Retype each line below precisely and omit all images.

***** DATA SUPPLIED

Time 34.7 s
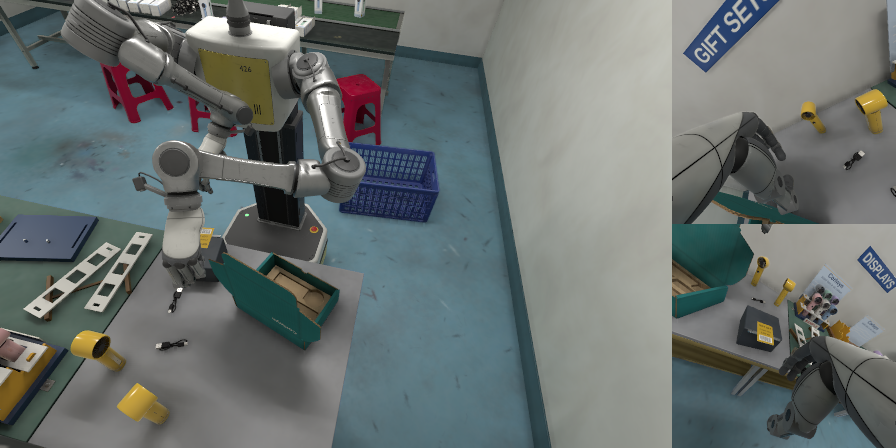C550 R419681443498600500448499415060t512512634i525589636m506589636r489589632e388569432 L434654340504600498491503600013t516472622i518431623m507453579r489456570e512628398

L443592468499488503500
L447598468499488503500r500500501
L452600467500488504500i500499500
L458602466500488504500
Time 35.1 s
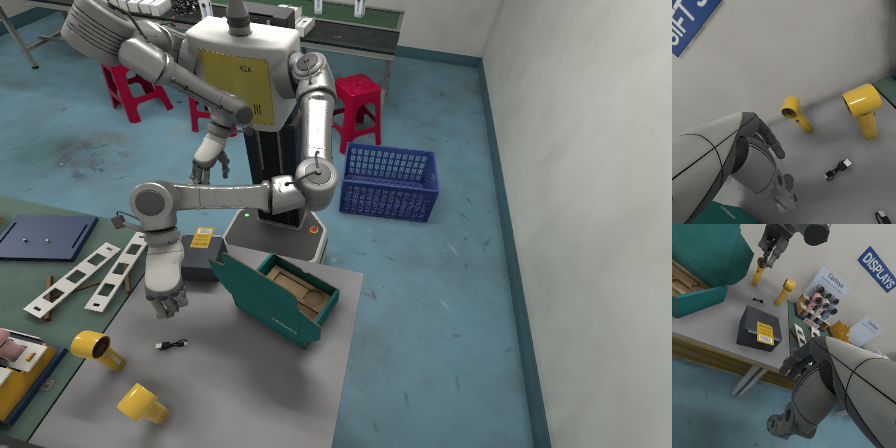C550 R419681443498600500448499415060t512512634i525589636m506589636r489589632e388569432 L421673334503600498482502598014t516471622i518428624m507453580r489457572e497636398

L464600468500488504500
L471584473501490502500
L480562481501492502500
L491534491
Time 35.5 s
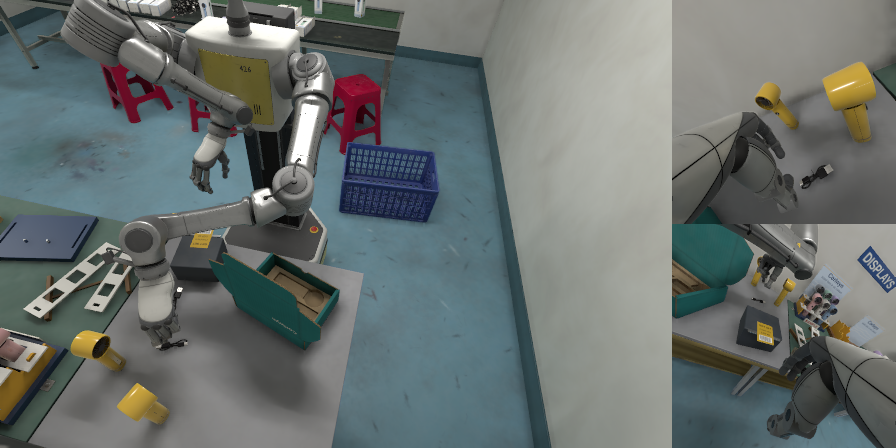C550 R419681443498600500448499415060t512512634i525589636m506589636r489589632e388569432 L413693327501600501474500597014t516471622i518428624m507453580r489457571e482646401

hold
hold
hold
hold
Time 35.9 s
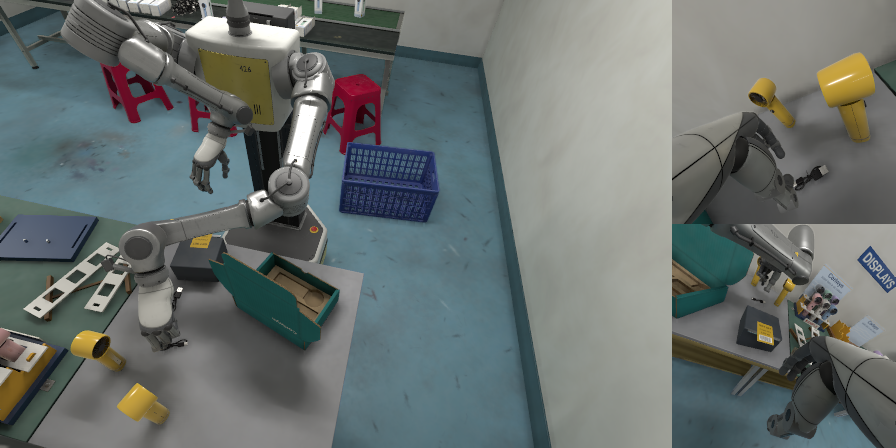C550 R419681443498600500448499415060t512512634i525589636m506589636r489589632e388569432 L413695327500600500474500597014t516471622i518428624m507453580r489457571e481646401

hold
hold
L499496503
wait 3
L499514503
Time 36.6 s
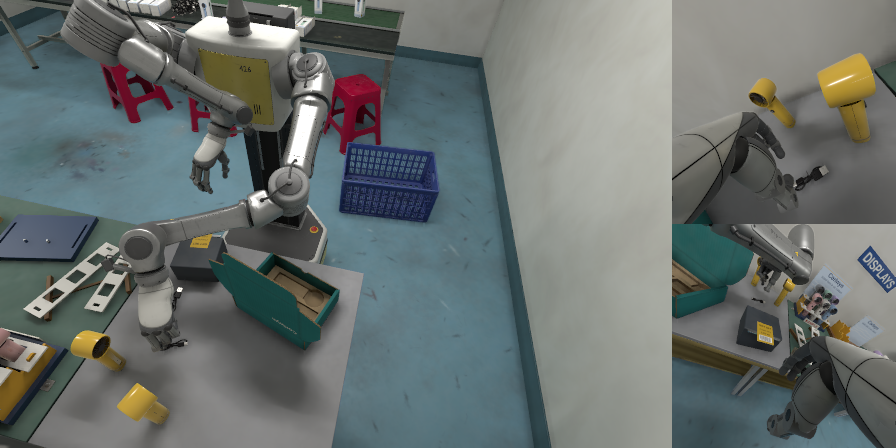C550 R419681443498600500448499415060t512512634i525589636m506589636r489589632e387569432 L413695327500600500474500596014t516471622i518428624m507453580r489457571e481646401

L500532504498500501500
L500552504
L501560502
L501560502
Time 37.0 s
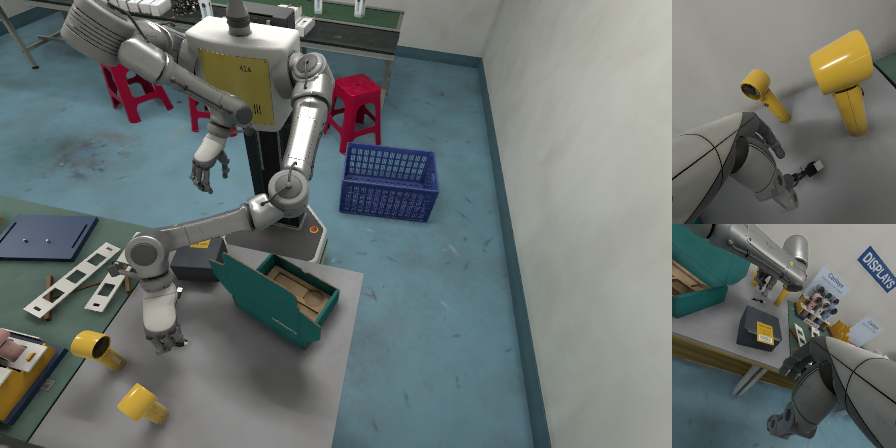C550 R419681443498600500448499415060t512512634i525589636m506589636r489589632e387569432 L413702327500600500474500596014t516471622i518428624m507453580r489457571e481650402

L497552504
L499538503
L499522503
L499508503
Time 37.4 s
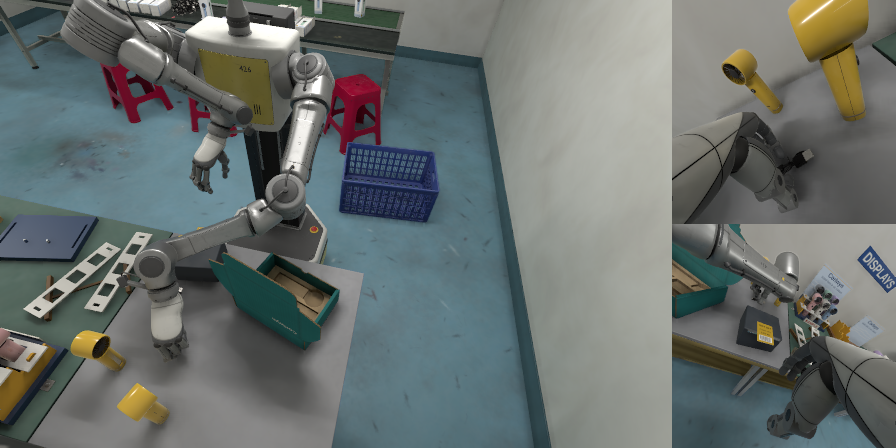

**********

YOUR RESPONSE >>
Time 34.7 s
C550 R419681443498600500448499415060t512512634i525589636m506589636r489589632e388569432 L434654340504600498491503600013t516472622i518431623m507453579r489456570e512628398

L443592468499488503500
L447598468499488503500r500500501
L452600467500488504500i500499500
L458602466500488504500
Time 35.1 s
C550 R419681443498600500448499415060t512512634i525589636m506589636r489589632e388569432 L421673334503600498482502598014t516471622i518428624m507453580r489457572e497636398

L464600468500488504500
L471584473501490502500
L480562481501492502500
L491534491
Time 35.5 s
C550 R419681443498600500448499415060t512512634i525589636m506589636r489589632e388569432 L413693327501600501474500597014t516471622i518428624m507453580r489457571e482646401

hold
hold
hold
hold
Time 35.9 s
C550 R419681443498600500448499415060t512512634i525589636m506589636r489589632e388569432 L413695327500600500474500597014t516471622i518428624m507453580r489457571e481646401

hold
hold
L499496503
wait 3
L499514503
Time 36.6 s
C550 R419681443498600500448499415060t512512634i525589636m506589636r489589632e387569432 L413695327500600500474500596014t516471622i518428624m507453580r489457571e481646401

L500532504498500501500
L500552504
L501560502
L501560502
Time 37.0 s
C550 R419681443498600500448499415060t512512634i525589636m506589636r489589632e387569432 L413702327500600500474500596014t516471622i518428624m507453580r489457571e481650402

L497552504
L499538503
L499522503
L499508503
Time 37.4 s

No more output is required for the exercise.